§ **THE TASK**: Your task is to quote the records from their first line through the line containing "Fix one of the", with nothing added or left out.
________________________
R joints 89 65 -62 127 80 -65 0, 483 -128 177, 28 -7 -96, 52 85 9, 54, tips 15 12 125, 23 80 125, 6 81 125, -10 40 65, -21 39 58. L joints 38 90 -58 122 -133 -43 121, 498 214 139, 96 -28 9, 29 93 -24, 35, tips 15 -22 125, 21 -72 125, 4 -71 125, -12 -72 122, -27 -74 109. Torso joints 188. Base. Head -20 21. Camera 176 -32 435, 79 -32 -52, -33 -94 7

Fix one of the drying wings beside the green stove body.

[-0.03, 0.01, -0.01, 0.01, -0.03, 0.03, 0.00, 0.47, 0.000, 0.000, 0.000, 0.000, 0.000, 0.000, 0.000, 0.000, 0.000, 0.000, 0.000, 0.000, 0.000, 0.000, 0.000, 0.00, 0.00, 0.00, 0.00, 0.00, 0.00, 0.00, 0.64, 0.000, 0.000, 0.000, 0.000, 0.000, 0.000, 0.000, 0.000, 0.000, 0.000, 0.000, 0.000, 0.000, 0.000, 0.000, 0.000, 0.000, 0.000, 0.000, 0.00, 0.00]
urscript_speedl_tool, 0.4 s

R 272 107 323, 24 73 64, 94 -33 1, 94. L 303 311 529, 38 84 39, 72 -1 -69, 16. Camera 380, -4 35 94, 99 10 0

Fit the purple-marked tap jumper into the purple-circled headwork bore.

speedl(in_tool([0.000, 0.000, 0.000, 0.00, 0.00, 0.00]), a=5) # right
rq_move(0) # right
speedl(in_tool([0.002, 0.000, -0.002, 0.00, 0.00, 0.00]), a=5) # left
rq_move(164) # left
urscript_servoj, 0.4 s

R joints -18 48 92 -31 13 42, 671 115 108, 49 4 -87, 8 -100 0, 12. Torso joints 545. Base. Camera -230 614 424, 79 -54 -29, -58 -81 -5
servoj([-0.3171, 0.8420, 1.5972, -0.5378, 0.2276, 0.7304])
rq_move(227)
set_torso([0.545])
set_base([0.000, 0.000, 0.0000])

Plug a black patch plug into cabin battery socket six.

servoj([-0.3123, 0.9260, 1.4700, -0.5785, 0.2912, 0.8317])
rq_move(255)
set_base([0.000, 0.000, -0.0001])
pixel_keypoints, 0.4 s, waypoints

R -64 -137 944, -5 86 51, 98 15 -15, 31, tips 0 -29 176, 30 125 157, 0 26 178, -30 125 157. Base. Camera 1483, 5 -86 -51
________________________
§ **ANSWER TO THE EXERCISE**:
R joints 89 65 -62 127 80 -65 0, 483 -128 177, 28 -7 -96, 52 85 9, 54, tips 15 12 125, 23 80 125, 6 81 125, -10 40 65, -21 39 58. L joints 38 90 -58 122 -133 -43 121, 498 214 139, 96 -28 9, 29 93 -24, 35, tips 15 -22 125, 21 -72 125, 4 -71 125, -12 -72 122, -27 -74 109. Torso joints 188. Base. Head -20 21. Camera 176 -32 435, 79 -32 -52, -33 -94 7

Fix one of the drying wings beside the green stove body.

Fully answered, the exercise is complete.